Let’s see the loop block 2 first. The first parallel loop for i in 1 ... M: can be omitted, if we think as if we’re using SIMD/SIMT operations. This is what we were already doing when viewing outerProduct.

<- before

# loop block 2
for i in 1 ... M: # Parallel loop
    m = -inf # size of M by K_2 array
    d = 0    # size of M by K_2 array
    for j in 1 ... K_2: # Reduction Loop
        # Each chunk calculates:
        m[i][j] = max(m[i][j - 1], P[i][j])
        d[i][j] = d[i][j - 1] * exp(m[i][j-1] - m[i][j]) + exp(P[i][j] - m[i][j])
    # m[i][K_2 - 1], d[i][K_2 - 1] are final value generated by this loop.

<- After

# loop block 2
    m = -inf # size of M by K_2 array
    d = 0    # size of M by K_2 array
    for j in 1 ... K_2: # Reduction Loop
        # Each chunk calculates:
        m[:][j] = max(m[:][j - 1], P[:][j])
        d[:][j] = d[:][j - 1] * exp(m[:][j-1] - m[:][j]) + exp(P[:][j] - m[:][j])
    # m[:][K_2 - 1], d[i][K_2 - 1] are final value generated by this loop.

Then we go to the loop block 3 and 4. Actually What loop block 3 does is S = exp(P - m) / d and loop block 4 does is S @ V. We mathematically view this, and represent in a single loop block.

    S @ V =
    (exp(P - m) / d) @ V
    (exp(P - m) @ V)  / d

Then, $exp(P - m) @ V / d$ can be represented in

    # 3-4 merged block
    ret = 0 # M by N Matrix
    for i in 1 ... K_2: # Reduction Loop
        ret += outerProduct(exp(P - m)[:][i], V[i][:])
    return ret / d

The core idea of fusing 3-4 merged block into the loop block 2 is that

While we are constructing m, d, we can use intermediate values of m, d and calculate partial outcome and run Reduction.
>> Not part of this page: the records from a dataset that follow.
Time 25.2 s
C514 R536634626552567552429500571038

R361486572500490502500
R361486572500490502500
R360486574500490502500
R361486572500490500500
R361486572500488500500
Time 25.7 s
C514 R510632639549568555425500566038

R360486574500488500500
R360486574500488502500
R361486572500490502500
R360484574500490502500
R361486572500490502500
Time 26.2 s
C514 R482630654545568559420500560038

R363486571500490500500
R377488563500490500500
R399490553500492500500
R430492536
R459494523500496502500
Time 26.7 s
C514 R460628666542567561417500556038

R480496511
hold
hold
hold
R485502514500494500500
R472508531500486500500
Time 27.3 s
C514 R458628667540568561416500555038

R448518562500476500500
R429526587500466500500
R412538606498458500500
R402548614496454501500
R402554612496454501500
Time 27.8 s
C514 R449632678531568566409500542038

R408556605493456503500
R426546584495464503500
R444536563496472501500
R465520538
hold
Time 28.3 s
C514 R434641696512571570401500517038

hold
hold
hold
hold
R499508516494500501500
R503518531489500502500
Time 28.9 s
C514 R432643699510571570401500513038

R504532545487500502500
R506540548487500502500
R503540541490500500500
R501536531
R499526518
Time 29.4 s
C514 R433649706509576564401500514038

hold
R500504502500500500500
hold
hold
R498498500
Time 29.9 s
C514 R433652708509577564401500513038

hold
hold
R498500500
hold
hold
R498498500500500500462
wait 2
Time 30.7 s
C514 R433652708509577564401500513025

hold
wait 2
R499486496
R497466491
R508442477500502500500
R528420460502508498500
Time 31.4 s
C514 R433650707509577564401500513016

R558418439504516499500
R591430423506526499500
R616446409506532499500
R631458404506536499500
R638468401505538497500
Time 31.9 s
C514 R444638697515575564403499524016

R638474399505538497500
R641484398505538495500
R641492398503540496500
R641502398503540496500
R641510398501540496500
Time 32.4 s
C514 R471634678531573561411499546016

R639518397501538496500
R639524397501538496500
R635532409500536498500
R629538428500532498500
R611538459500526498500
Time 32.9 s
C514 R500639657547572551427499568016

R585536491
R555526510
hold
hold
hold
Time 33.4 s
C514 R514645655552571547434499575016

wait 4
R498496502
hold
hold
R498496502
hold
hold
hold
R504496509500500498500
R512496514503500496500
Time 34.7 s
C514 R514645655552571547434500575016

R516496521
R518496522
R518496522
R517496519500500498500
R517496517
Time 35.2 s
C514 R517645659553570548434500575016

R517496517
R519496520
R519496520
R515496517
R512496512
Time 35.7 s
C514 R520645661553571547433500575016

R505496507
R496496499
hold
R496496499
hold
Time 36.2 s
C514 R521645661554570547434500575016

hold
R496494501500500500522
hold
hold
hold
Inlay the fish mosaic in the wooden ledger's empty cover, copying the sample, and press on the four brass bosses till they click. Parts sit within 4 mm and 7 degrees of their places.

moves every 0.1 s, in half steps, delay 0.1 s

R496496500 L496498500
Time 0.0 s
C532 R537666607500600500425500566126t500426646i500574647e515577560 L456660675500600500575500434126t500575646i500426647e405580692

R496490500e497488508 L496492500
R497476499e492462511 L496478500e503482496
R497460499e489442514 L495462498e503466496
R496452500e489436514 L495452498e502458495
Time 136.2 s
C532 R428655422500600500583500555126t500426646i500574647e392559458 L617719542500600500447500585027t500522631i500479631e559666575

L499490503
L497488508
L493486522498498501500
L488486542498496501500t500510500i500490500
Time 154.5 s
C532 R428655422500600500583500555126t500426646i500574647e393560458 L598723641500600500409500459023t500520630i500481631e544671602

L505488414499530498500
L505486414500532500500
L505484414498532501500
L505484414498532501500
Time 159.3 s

So, our final Attention procedure is that:

    # loop block 1
    P = Q @ K.T # M by K_2 matrix
                # - unnormalized weights over K_2 candidates of M queries
    # 2-3-4 merged block
    m = -inf # size of M by K_2 array
    d = 0    # size of M by K_2 array
    O = 0    # M by N Matrix
    for j in 1 ... K_2: # Reduction Loop
        # Each chunk calculates:
        m[:][j] = max(m[:][j - 1], P[:][j])
        d[:][j] = d[:][j - 1] * exp(m[:][j-1] - m[:][j]) + exp(P[:][j] - m[:][j])
        O = O * exp(m[:][j - 1] - m[:][j]) + outerProduct(exp(P[:][j] - m[:][j]), V[j][:])
    return O / d[:][K_2 - 1]

In practice, FlashAttention kernels break this loop into tile-sized chunks (in the sequence dimension) and also tile the outerProduct for GPU efficiency. The key insight is doing all computations in a single pass, reducing intermediate reads/writes and improving numerical stability by keeping values in higher-precision registers.

Conclusion

This is a conceptual explanation of how FlashAttention fuses softmax and matrix multiplication into one loop. Real implementations split or tile these loops for hardware efficiency.